Find more details about the mini projects, code reviews, and their policies here.
Exams: One midterm and a cumulative final exam covering the concepts we see in class and in the mini projects. The exams constitute 30% of the final grade.
The course emphasizes learning through practice and receiving feedback on assignments.
Time Commitment
In a typical week, students are expected to attend the three lectures and the one to two discussion sections weekly (~9 hours) and allocate ~0.5-1 hours for class pre-work. This is a coding heavy course, and students will need to allocate 6-8 hours per week on average to work on the mini projects.
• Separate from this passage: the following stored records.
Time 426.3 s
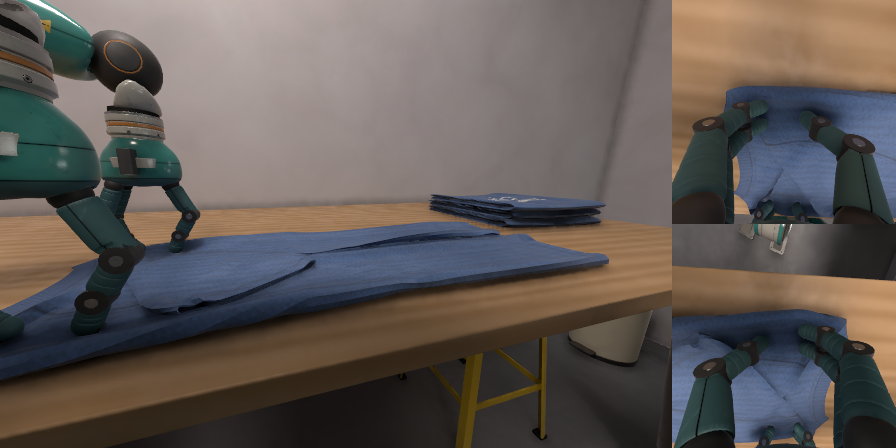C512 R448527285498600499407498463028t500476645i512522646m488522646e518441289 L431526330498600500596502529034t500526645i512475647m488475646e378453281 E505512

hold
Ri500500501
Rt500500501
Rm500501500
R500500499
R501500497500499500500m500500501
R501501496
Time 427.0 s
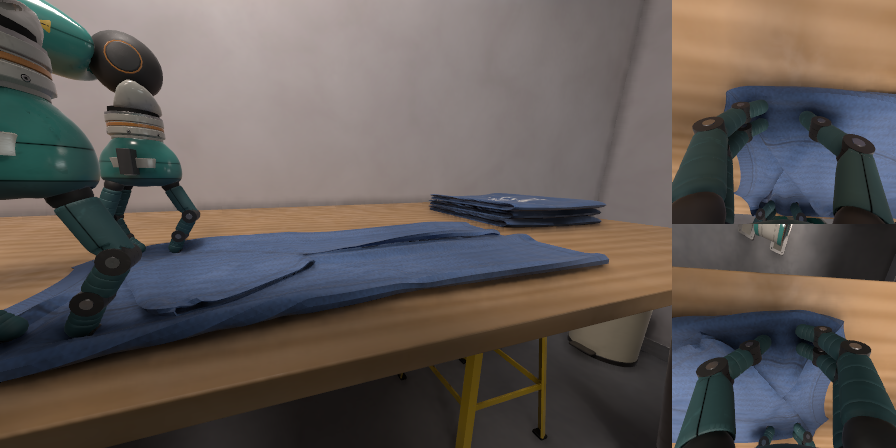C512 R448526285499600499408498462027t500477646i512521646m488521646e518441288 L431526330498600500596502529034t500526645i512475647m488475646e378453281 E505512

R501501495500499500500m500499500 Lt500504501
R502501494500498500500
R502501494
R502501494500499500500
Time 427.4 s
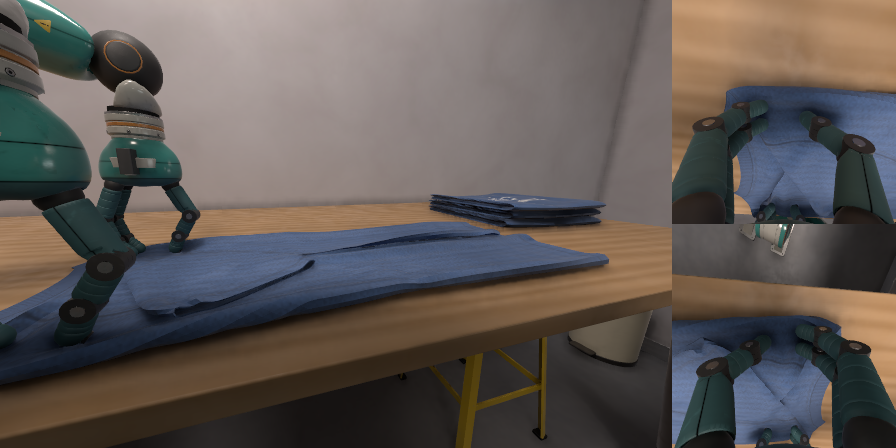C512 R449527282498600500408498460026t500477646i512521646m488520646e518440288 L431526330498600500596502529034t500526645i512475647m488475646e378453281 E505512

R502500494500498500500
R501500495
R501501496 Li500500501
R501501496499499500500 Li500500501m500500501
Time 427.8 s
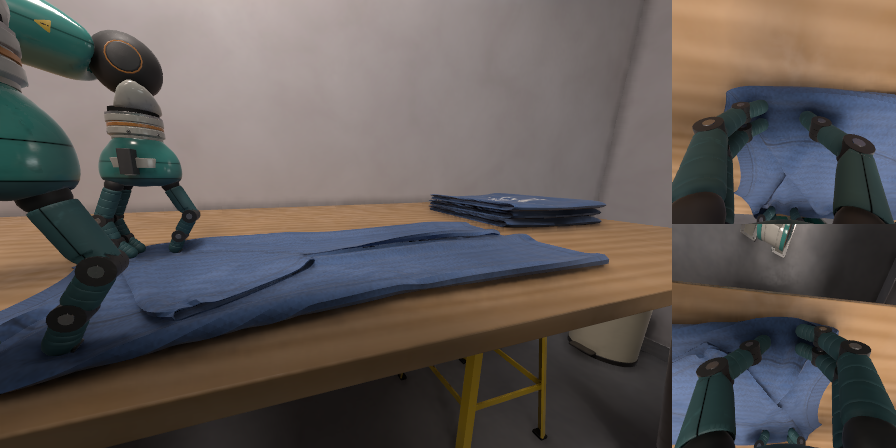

The best way to practice for the exams is by doing the mini projects and engaging in the lecture pre-work and in-class activities. However, we will adjust the assigned workload during the week of the midterm and final to allow students some time to review the lecture notes and material, if they so wish.
In total, we expect students to allocate 16-20 hours per week to DS 210 between attending lectures, discussion, and projects.
This is a programming heavy course that pushes students to practice and improve their programming skills. We believe this is crucial to students’ careers, growth, and job prospects. In return, the teaching staff commits to dedicating themselves to helping the students in and outside of class, and providing them with feedback, resources, and guidance to ensure they succeed.
We are on your side as you battle programming, computers, and the Rust compiler.